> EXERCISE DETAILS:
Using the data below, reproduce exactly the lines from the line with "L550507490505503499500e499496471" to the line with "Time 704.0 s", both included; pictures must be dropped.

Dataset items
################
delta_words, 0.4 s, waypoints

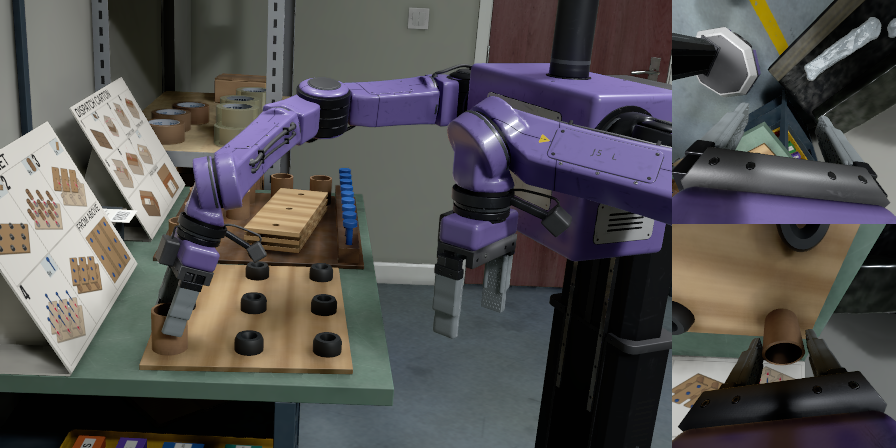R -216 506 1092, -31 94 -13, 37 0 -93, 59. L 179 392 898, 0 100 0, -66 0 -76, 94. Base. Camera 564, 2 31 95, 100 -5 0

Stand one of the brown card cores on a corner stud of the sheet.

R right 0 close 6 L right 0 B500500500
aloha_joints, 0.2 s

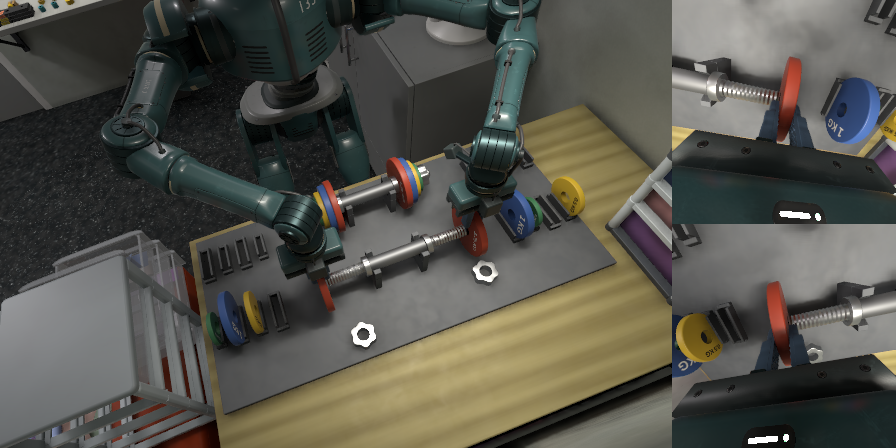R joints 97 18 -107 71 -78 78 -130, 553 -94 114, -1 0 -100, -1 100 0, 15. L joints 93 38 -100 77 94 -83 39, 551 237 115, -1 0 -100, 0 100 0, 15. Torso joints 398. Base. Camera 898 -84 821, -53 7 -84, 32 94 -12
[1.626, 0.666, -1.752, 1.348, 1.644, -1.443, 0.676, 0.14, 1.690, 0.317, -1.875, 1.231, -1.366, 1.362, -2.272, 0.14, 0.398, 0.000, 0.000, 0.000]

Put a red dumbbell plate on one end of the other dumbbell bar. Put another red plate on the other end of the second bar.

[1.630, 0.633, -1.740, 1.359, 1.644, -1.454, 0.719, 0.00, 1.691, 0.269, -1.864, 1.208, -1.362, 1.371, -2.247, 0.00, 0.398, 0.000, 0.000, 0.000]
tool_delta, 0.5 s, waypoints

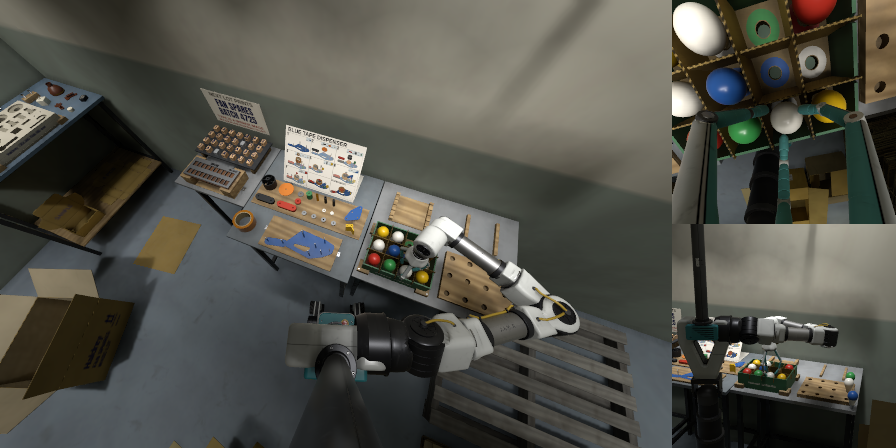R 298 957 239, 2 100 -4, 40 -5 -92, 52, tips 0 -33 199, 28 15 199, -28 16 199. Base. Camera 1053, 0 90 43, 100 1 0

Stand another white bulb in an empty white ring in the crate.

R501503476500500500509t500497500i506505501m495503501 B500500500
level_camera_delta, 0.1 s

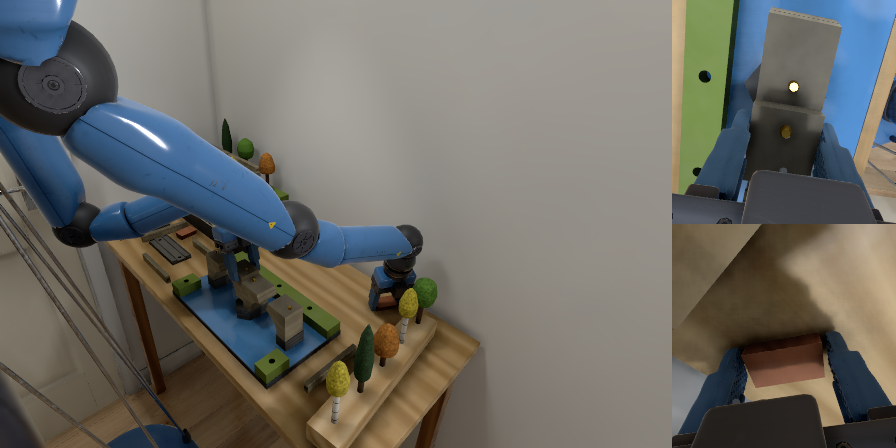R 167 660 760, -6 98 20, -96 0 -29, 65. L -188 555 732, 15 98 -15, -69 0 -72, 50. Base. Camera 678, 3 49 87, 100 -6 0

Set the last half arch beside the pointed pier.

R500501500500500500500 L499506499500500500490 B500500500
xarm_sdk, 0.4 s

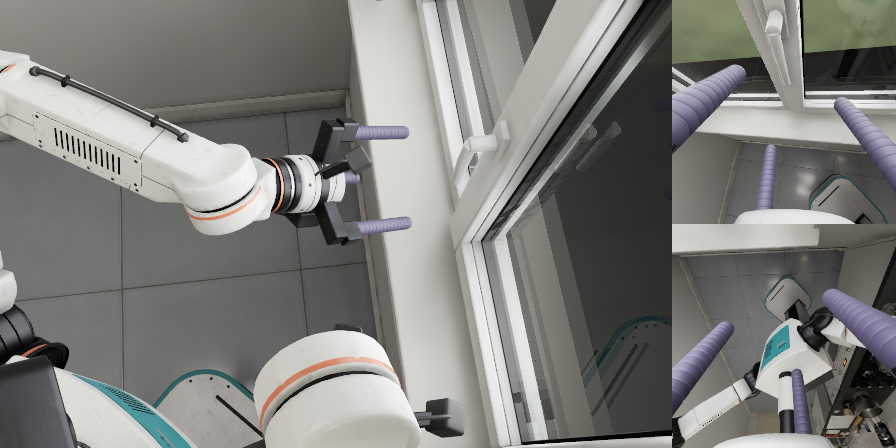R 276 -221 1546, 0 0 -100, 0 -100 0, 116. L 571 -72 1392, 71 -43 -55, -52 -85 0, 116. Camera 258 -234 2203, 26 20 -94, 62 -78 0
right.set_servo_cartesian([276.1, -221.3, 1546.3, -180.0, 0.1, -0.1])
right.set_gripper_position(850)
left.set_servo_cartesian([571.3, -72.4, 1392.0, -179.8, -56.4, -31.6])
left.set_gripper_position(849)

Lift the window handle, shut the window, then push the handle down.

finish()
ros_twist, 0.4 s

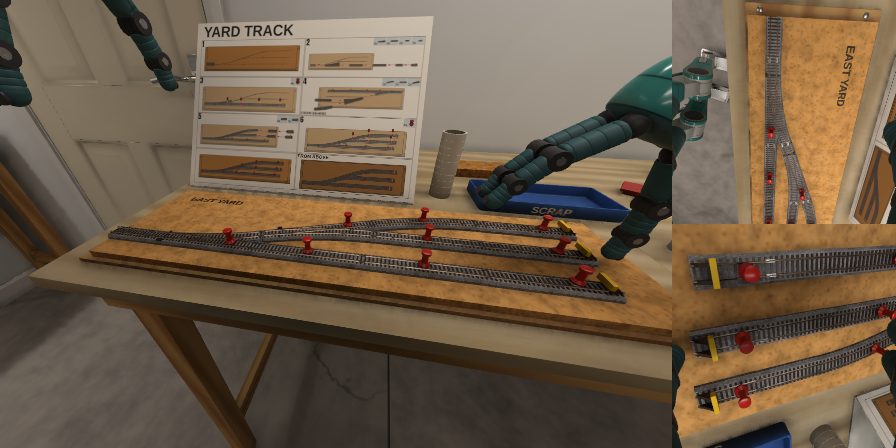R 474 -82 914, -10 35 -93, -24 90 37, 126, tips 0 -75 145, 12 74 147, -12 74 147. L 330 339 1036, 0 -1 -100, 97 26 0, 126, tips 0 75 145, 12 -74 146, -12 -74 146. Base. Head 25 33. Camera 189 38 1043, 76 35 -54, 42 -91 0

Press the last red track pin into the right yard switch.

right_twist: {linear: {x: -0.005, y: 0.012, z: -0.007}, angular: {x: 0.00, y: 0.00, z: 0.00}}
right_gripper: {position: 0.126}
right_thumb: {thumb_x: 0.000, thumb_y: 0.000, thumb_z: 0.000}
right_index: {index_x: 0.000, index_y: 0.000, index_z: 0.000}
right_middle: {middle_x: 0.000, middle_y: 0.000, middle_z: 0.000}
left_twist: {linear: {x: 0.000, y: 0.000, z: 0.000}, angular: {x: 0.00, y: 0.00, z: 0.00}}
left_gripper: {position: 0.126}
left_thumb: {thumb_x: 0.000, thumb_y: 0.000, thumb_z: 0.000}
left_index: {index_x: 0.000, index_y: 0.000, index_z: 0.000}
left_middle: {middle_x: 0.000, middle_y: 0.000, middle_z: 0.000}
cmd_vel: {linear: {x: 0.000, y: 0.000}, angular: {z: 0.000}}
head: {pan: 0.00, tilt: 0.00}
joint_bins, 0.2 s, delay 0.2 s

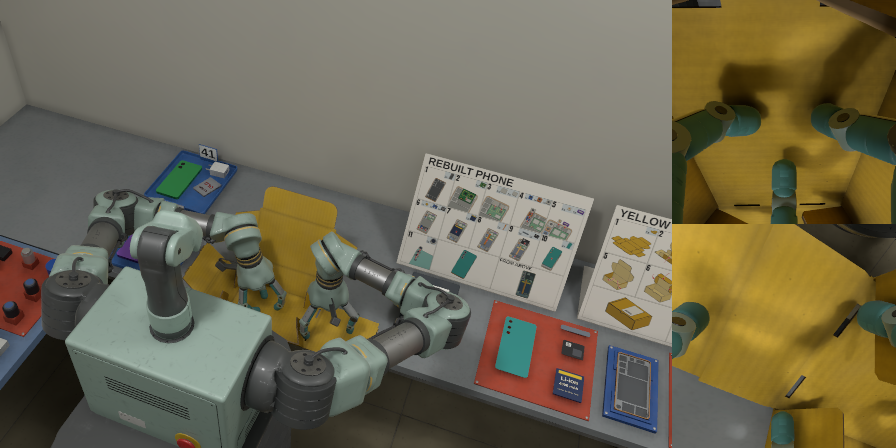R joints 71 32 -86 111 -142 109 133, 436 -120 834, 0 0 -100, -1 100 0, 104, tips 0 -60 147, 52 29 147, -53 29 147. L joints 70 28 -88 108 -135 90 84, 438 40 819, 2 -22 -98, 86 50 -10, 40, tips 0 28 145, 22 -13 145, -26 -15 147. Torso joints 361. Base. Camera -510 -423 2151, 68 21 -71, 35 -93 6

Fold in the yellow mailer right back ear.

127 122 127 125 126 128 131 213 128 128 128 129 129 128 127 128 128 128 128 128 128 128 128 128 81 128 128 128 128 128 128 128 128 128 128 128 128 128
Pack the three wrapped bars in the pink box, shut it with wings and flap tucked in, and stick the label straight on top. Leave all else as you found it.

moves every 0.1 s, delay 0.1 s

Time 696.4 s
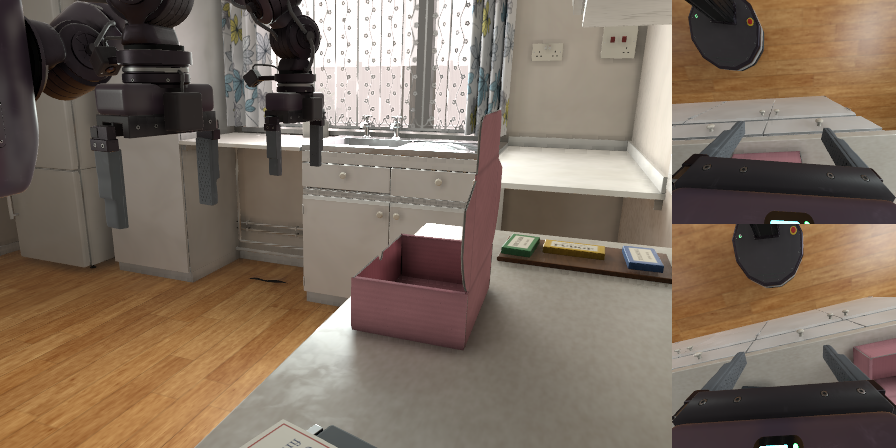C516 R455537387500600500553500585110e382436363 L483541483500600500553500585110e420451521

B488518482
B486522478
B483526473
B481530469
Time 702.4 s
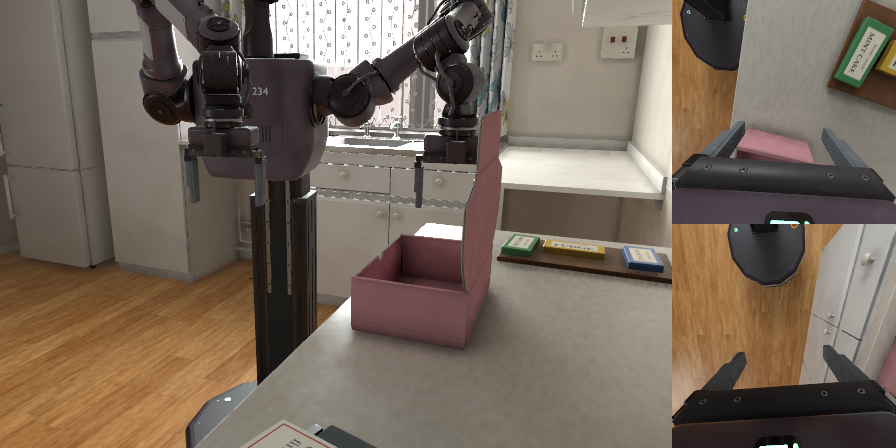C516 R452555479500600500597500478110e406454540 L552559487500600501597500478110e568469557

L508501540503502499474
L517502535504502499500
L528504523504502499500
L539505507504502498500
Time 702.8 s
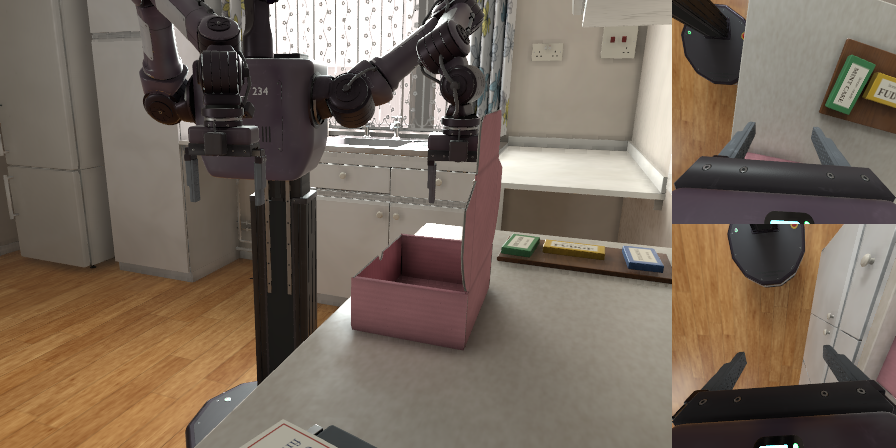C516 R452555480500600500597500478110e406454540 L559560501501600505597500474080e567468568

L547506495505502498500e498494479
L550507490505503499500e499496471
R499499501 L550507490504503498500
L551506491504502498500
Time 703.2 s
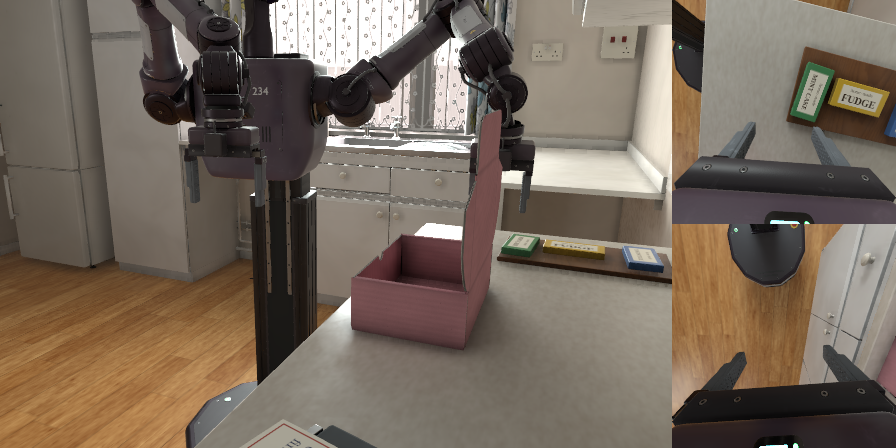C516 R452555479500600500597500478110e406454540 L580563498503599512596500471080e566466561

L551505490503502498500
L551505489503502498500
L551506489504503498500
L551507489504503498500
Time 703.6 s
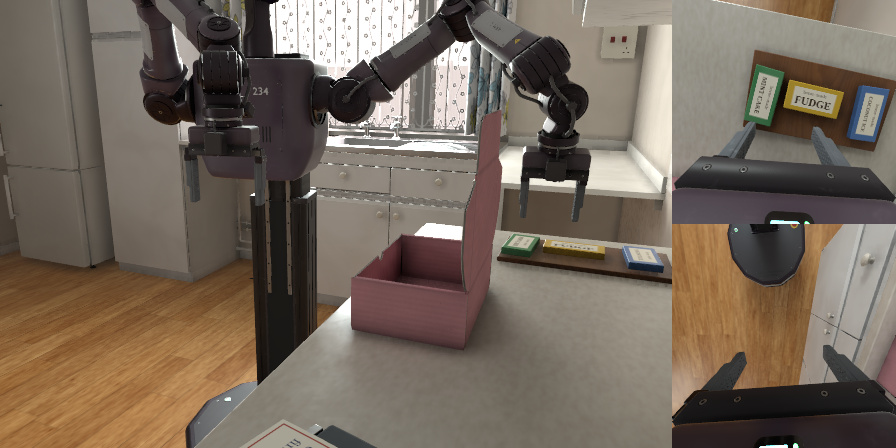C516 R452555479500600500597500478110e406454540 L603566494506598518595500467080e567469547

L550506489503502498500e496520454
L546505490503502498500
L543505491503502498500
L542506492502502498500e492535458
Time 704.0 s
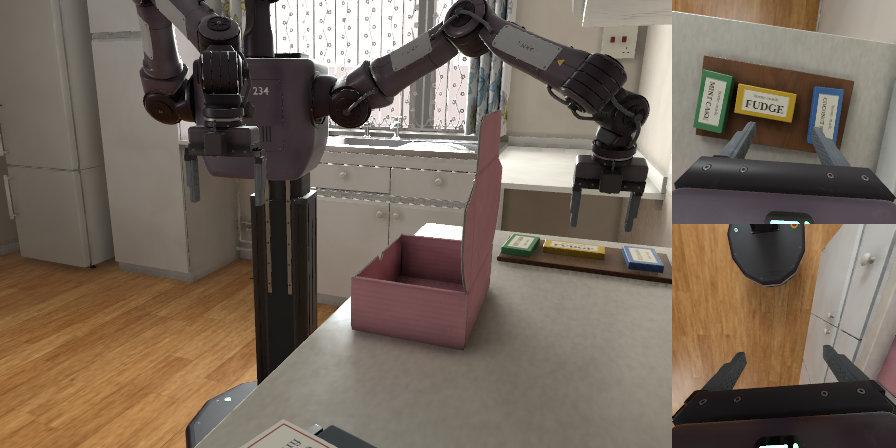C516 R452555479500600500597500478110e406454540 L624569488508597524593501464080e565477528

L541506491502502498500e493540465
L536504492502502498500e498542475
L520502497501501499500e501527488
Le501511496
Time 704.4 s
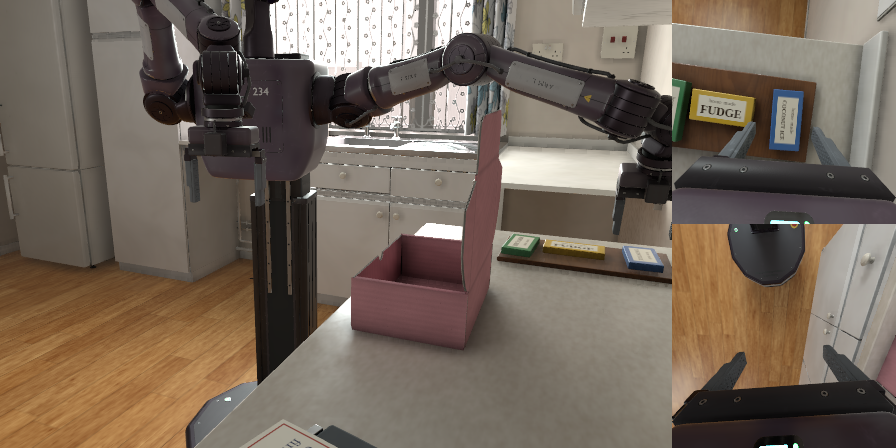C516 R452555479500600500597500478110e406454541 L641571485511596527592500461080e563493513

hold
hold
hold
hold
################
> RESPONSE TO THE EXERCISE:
L550507490505503499500e499496471
R499499501 L550507490504503498500
L551506491504502498500
Time 703.2 s
C516 R452555479500600500597500478110e406454540 L580563498503599512596500471080e566466561

L551505490503502498500
L551505489503502498500
L551506489504503498500
L551507489504503498500
Time 703.6 s
C516 R452555479500600500597500478110e406454540 L603566494506598518595500467080e567469547

L550506489503502498500e496520454
L546505490503502498500
L543505491503502498500
L542506492502502498500e492535458
Time 704.0 s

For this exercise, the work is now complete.